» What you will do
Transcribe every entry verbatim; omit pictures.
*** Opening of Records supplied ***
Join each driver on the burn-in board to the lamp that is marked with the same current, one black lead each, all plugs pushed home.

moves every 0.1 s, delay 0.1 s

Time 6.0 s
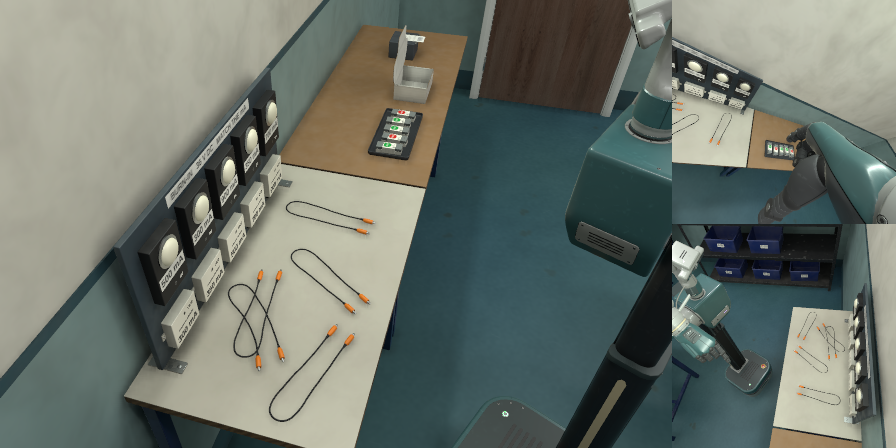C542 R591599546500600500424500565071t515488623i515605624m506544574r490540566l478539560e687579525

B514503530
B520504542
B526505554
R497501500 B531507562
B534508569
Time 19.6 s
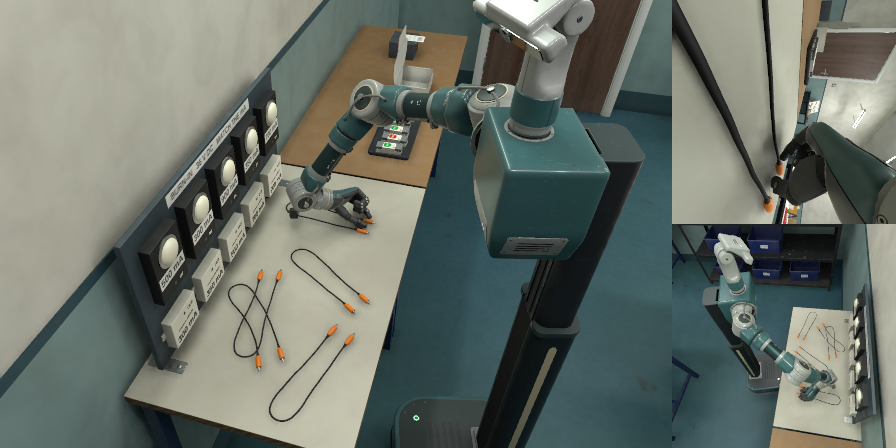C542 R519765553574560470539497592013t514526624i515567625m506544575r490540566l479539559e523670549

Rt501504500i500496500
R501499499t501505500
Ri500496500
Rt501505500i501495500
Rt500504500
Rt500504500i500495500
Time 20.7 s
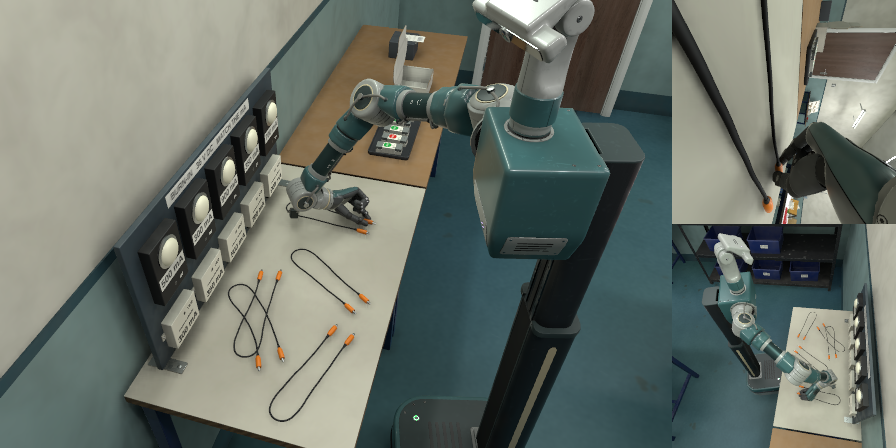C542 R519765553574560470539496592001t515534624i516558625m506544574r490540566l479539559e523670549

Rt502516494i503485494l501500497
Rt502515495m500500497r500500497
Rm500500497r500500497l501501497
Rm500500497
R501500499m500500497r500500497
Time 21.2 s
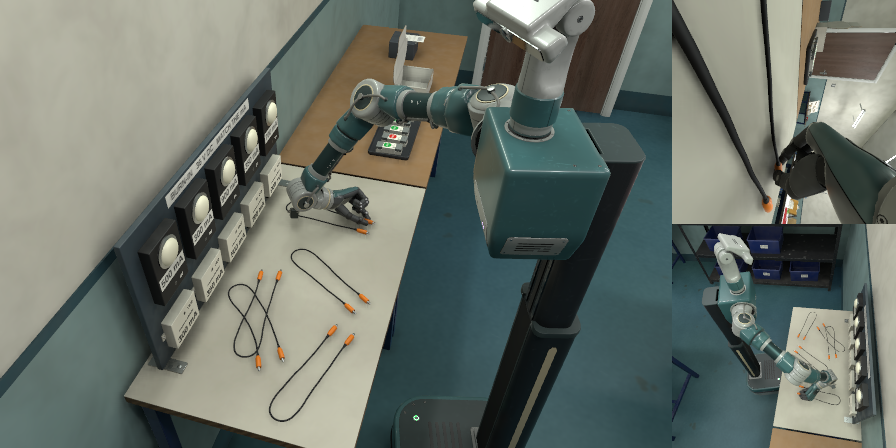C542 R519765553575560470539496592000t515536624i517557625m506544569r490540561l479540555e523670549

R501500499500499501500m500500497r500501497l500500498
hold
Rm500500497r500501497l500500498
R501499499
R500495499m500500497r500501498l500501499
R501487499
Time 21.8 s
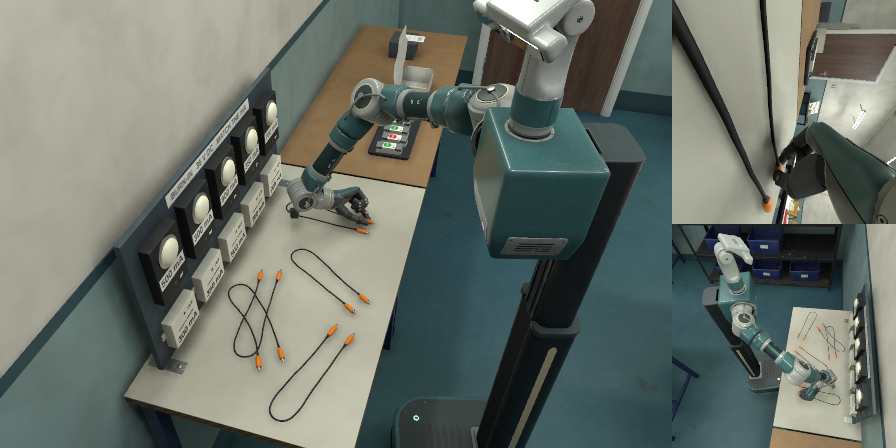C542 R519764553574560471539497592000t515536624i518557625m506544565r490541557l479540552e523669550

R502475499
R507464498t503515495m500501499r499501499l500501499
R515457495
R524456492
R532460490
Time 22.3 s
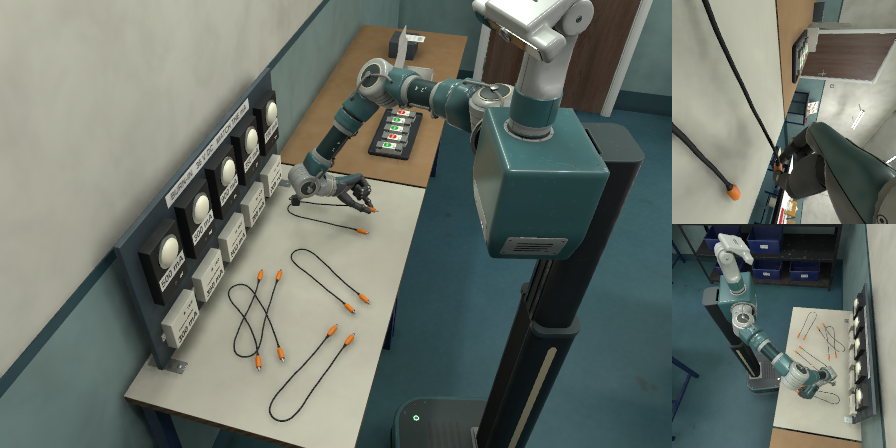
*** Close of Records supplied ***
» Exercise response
Join each driver on the burn-in board to the lamp that is marked with the same current, one black lead each, all plugs pushed home.

moves every 0.1 s, delay 0.1 s

Time 6.0 s
C542 R591599546500600500424500565071t515488623i515605624m506544574r490540566l478539560e687579525

B514503530
B520504542
B526505554
R497501500 B531507562
B534508569
Time 19.6 s
C542 R519765553574560470539497592013t514526624i515567625m506544575r490540566l479539559e523670549

Rt501504500i500496500
R501499499t501505500
Ri500496500
Rt501505500i501495500
Rt500504500
Rt500504500i500495500
Time 20.7 s
C542 R519765553574560470539496592001t515534624i516558625m506544574r490540566l479539559e523670549

Rt502516494i503485494l501500497
Rt502515495m500500497r500500497
Rm500500497r500500497l501501497
Rm500500497
R501500499m500500497r500500497
Time 21.2 s
C542 R519765553575560470539496592000t515536624i517557625m506544569r490540561l479540555e523670549

R501500499500499501500m500500497r500501497l500500498
hold
Rm500500497r500501497l500500498
R501499499
R500495499m500500497r500501498l500501499
R501487499
Time 21.8 s
C542 R519764553574560471539497592000t515536624i518557625m506544565r490541557l479540552e523669550

R502475499
R507464498t503515495m500501499r499501499l500501499
R515457495
R524456492
R532460490
Time 22.3 s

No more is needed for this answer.